On resilience: Nearly 95% of our business came to a halt at the peak of the pandemic. We were really flying just to bring New Zealanders back home, and running lifeline cargo services. But there’s a silver lining in that we rebuilt the airline in a way that focuses on three outcomes. One is continuing to be an airline our customers love, and be in the top three in the world when for customer satisfaction. Second is we want to be in the top quartile of best places to work in the region, so we can attract top talent and make it a place people want to work. And third, we’re ensuring we deliver fantastic returns for our shareholders, since an airline business typically tends to be a boom and bust business, and we want to be able to ride those waves in a very sustainable way financially from a shareholder return perspective. So from a digital standpoint, the rebuild focuses on digital dexterity.

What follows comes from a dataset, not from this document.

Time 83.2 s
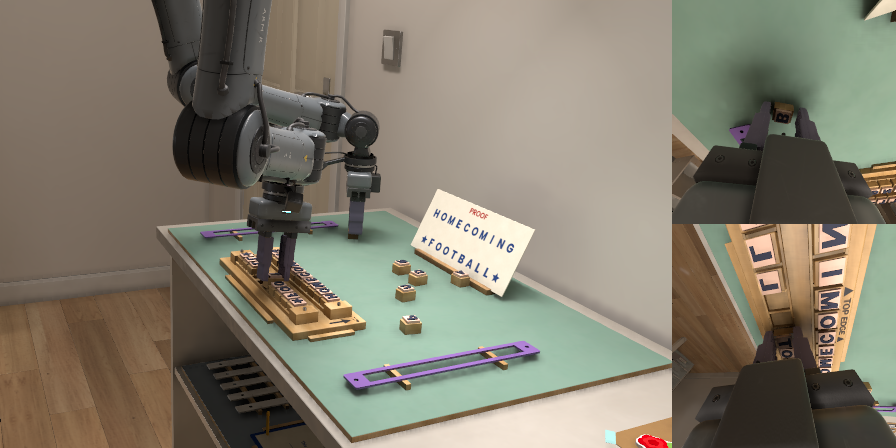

We’re starting to utilize our digital assets, not just to support the airline and our customers when everything is working right, but building the airline’s digital assets when challenges arise.

On legacy tech: We have our fair share of legacy technology, and the way we approach it is not just to focus on the technology itself, but take a step back and ask what the operating model of the entire airline needs to look like to help address the challenge and ensure we can tackle it head on. And the answer we got to is we can’t be an airline with a digital department. The CEO can’t bring in cutting edge technology while the rest of my colleagues focus on running the airline. We needed to acknowledge we were a digital business, and it needed to become a shared problem. And that’s what we’ve done. So digital now isn’t just mine, but the entire leadership squad’s responsibility. Included in that is all the trappings needed to modernize legacy technology alongside taking advantage of not just digital tech, but the rapidly maturing generation of exponential technology, AI, and so on. So we’re now playing a team sport. And that’s been an incredible shift. Everyone’s involved in modernizing legacy tech, making sure we’re running experiments at the other bookend, and everything in between.